Parameterization of covariance matrices

Hi all,

I am using rstan to fit a bivariate multilevel VAR model. Since my model has two random intercepts, two random autoregressive parameters, and two random cross-regression parameters, my random effect covariance matrix is a 6 dimensional matrix, following a multivariate normal distribution.
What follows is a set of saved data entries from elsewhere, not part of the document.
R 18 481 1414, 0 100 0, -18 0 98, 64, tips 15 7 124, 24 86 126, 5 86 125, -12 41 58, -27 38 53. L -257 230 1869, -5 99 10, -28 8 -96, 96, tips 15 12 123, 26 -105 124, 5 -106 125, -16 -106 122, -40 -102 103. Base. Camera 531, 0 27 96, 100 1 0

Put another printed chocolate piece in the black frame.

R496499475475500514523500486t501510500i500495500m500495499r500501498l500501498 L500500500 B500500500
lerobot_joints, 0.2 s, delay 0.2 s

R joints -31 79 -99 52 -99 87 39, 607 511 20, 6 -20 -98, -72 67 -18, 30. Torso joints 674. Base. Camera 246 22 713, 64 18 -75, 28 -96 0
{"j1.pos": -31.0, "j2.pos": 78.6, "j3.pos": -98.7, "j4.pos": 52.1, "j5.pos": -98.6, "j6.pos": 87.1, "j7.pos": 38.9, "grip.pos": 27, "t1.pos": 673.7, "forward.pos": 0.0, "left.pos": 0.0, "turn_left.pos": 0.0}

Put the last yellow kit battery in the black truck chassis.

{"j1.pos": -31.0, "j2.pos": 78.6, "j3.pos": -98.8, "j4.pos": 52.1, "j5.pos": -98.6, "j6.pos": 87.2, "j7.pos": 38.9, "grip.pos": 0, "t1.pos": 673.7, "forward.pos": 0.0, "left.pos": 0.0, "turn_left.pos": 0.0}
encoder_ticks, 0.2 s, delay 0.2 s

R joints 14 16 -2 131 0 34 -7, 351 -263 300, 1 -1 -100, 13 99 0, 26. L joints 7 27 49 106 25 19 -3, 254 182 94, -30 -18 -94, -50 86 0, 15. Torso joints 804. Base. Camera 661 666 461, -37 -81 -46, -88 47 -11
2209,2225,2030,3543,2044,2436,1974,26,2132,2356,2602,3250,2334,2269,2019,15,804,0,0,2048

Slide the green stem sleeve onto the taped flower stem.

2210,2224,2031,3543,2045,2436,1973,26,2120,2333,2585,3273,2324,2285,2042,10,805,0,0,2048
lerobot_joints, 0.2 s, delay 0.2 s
I understand that the preferred way of parameterizing the covariance matrix in Stan is to use Cholesky decomposition since it is more efficient and numerical stable. I did obtain good recovery based on simulated data, following this parameterization. However, when I defined the covariance matrix as “cov_matrix[6] bcov” and passed it to “multi_normal(mu, bcov)”, and assigned an inverse Wishart prior to bcov, the random effect variances were overestimated. I checked the mean, median, and mode of the posterior samples, and they were similar, so the posterior samples were not skewed. The model has converged and the effective sample sizes were large (e.g., about 10k).
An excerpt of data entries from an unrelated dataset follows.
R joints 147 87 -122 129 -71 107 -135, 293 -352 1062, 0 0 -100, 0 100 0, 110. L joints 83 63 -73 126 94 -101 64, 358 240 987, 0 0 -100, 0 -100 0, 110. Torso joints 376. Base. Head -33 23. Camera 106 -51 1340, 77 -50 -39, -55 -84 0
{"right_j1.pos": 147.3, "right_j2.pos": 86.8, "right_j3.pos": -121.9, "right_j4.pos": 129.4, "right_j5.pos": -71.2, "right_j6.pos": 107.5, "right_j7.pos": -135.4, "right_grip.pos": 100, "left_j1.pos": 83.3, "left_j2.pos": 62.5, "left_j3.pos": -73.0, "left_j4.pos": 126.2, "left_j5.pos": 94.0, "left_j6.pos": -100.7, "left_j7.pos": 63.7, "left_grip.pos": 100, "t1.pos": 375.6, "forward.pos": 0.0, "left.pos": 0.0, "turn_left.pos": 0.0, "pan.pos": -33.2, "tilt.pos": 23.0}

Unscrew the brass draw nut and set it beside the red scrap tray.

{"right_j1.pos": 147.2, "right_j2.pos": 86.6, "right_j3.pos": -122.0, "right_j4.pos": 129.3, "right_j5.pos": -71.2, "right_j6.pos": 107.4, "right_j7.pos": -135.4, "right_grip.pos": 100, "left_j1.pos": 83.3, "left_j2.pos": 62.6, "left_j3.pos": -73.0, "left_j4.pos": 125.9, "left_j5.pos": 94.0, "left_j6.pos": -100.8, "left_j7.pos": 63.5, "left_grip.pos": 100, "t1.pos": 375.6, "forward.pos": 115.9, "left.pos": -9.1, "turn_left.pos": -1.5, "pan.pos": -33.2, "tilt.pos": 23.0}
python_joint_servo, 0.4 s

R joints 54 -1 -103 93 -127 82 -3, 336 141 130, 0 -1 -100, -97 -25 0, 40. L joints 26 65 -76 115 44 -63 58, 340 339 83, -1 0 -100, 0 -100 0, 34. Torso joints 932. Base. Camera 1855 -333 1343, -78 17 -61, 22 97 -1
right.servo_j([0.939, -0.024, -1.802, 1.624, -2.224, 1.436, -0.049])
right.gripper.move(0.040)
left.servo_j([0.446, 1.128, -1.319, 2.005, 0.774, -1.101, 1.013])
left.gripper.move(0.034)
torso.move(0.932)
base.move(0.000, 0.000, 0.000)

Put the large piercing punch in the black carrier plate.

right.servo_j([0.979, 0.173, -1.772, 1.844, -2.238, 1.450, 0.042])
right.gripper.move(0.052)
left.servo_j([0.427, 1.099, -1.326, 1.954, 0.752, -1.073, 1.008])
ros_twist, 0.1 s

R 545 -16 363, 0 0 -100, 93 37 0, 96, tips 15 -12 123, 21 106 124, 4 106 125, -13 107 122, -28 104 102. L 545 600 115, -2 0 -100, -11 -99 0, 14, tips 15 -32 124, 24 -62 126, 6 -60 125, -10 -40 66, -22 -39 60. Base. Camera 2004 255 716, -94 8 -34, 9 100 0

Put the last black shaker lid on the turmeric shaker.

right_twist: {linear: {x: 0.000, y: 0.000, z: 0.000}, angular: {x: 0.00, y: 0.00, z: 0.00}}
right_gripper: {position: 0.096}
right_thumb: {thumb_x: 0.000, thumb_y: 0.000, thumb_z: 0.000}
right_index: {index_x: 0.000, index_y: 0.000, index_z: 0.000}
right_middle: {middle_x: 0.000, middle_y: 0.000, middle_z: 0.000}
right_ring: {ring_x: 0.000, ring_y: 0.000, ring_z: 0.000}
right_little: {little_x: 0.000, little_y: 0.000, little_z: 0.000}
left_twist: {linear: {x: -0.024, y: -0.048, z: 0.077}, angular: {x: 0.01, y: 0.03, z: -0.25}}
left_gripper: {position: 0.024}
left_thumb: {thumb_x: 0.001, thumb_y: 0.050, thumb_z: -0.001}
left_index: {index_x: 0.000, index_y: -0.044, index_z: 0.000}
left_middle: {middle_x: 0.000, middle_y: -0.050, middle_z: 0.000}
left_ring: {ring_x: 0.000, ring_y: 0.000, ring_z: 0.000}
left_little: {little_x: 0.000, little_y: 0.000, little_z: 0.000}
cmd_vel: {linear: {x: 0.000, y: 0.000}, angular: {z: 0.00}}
So I am just curious about why it is the case. I can provide more details and/or code if necessary.

Thanks in advance.

1 Like

Can you share example code? @bgoodri might know what is going on.
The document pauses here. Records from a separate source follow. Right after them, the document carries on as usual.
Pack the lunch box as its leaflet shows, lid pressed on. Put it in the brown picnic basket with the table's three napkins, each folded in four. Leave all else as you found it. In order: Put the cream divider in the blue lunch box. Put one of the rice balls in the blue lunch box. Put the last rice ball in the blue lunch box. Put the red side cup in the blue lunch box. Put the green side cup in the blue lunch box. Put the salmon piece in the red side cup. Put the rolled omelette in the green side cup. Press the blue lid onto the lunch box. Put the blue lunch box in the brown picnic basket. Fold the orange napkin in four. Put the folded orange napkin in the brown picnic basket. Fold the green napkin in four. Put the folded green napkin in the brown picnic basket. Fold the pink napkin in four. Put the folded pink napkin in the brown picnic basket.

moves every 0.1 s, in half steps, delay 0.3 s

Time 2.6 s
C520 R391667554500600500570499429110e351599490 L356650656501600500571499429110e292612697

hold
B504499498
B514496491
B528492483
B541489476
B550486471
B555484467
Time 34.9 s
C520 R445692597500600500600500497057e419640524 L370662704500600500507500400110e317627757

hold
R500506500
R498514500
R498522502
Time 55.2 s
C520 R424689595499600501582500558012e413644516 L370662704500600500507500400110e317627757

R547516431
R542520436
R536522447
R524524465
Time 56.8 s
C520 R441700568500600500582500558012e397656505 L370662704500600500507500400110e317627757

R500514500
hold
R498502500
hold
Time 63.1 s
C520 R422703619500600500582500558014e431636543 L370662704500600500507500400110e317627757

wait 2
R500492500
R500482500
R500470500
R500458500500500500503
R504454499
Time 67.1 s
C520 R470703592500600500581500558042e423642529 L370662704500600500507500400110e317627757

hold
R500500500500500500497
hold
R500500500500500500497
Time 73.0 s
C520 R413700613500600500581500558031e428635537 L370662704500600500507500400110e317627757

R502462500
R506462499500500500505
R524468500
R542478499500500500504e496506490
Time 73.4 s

Sure. The relevant code is as follows.

data {
int<lower=1> P;    // number of persons
int<lower=1> T;         // number of time points
vector[2] Y[P,T];       // two dependent variables
matrix[6,6] W;       // the scale matrix of IW prior
}

parameters {
matrix[P,6] b; // random parameters
cov_matrix[6] bcov; // random effect covariance matrix
}

transformed parameters {
matrix[P,6] bmu; // means of random parameters
matrix[2,2] Sigma_VAR[P];     // random process noise covariance matrices
}

model{
vector[2] mus[P,T];
// IW prior
bcov ~ inv_wishart(6,W);

for (pp in 1:P){
b[pp,1:6] ~ multi_normal(bmu[pp,1:6], bcov);

// 1st observation
Y[pp, 1,1:2] ~ multi_normal(b[pp,1:2],Sigma_VAR[pp]);
// likelihood
for (tt in 2:T){
mus[pp,tt,1] = b[pp,1] + b[pp,3] * (Y[pp,tt-1,1] - b[pp,1]) + b[pp,4]*(Y[pp, tt-1,2] - b[pp,2]);
mus[pp,tt,2] = b[pp,2] + b[pp,5] * (Y[pp,tt-1,1] - b[pp,1]) + b[pp,6]*(Y[pp, tt-1,2] - b[pp,2]);
Y[pp,tt] ~ multi_normal(mus[pp,tt], Sigma_VAR[pp]); 
} //close loop over time points
} //close loop over persons
}

If I use LKJ priors, the code is like

parameters {
matrix[P,6] b; // random parameters
vector<lower=0>[6] sigma;
cholesky_factor_corr[6] L;
}

model{
vector[2] mus[P,T];
// LKJ prior
L ~ lkj_corr_cholesky(6);
sigma ~ cauchy(0, 10);

for (pp in 1:P){
b[pp,1:6] ~ multi_normal_cholesky(bmu[pp,1:6],diag_pre_multiply(sigma, L));

// 1st observation
Y[pp, 1,1:2] ~ multi_normal(b[pp,1:2],Sigma_VAR[pp]);
// likelihood
for (tt in 2:T){
mus[pp,tt,1] = b[pp,1] + b[pp,3] * (Y[pp,tt-1,1] - b[pp,1]) + b[pp,4]*(Y[pp, tt-1,2] - b[pp,2]);
mus[pp,tt,2] = b[pp,2] + b[pp,5] * (Y[pp,tt-1,1] - b[pp,1]) + b[pp,6]*(Y[pp, tt-1,2] - b[pp,2]);
Y[pp,tt] ~ multi_normal(mus[pp,tt], Sigma_VAR[pp]); 
} //close loop over time points
} //close loop over persons
}

Since our model is very complex, I did not provide code for calculating transformed parameters (e.g., bmu, Sigma_VAR), but I think the code above has explained my question.

Thanks!